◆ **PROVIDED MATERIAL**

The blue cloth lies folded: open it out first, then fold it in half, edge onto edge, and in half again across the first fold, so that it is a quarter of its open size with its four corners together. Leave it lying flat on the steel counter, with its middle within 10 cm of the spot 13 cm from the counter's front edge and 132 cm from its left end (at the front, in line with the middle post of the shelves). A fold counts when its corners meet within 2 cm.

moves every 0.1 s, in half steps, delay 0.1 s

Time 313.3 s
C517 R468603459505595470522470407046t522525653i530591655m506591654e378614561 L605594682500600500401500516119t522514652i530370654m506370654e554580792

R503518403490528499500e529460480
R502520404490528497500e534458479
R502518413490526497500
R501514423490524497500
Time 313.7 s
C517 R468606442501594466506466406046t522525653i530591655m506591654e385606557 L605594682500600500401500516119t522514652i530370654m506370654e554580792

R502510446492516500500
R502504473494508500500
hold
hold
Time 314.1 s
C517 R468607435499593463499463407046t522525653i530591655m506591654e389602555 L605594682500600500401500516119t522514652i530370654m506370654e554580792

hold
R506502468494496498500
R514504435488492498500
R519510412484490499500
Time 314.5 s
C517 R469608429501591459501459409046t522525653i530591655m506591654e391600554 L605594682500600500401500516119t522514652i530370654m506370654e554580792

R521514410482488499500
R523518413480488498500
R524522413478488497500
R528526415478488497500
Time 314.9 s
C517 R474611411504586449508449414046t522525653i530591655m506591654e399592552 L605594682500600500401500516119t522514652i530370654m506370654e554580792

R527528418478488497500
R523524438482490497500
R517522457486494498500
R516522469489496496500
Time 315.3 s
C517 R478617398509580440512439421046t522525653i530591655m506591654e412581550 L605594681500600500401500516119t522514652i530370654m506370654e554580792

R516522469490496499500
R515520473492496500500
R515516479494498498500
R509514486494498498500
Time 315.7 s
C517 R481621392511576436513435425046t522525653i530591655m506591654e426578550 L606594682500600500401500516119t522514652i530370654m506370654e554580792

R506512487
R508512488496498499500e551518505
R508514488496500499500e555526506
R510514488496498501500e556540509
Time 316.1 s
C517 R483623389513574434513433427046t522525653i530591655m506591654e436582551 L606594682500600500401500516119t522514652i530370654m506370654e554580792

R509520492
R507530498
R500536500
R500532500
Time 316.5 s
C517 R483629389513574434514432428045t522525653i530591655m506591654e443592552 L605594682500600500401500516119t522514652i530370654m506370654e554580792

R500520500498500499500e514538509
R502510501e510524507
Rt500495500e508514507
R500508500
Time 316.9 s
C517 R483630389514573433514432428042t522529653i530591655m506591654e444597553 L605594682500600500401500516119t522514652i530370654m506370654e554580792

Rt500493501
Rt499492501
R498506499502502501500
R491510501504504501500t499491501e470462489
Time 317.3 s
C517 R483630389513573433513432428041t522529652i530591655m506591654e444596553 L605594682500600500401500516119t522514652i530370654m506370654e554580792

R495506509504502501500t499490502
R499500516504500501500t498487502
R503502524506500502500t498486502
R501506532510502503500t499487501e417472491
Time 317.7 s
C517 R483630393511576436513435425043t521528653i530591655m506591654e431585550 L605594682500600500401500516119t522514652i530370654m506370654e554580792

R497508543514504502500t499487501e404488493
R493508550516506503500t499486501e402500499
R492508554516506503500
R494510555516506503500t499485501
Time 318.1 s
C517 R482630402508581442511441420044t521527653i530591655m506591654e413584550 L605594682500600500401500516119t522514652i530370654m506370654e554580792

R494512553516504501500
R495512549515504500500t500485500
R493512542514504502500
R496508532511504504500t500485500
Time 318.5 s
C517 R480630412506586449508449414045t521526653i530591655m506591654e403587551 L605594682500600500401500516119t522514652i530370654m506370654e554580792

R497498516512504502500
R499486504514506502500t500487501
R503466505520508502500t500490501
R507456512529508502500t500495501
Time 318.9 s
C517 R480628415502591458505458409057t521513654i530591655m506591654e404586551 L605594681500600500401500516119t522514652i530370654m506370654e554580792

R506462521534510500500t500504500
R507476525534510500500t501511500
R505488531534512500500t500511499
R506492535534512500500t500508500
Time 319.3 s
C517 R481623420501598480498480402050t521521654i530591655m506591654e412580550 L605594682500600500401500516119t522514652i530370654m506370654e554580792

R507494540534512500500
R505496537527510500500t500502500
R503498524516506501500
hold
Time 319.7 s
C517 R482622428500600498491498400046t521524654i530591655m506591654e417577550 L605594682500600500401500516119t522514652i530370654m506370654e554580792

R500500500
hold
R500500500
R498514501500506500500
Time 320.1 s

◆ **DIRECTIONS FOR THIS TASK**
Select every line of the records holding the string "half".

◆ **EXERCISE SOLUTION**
The blue cloth lies folded: open it out first, then fold it in half, edge onto edge, and in half again across the first fold, so that it is a quarter of its open size with its four corners together. Leave it lying flat on the steel counter, with its middle within 10 cm of the spot 13 cm from the counter's front edge and 132 cm from its left end (at the front, in line with the middle post of the shelves). A fold counts when its corners meet within 2 cm.
moves every 0.1 s, in half steps, delay 0.1 s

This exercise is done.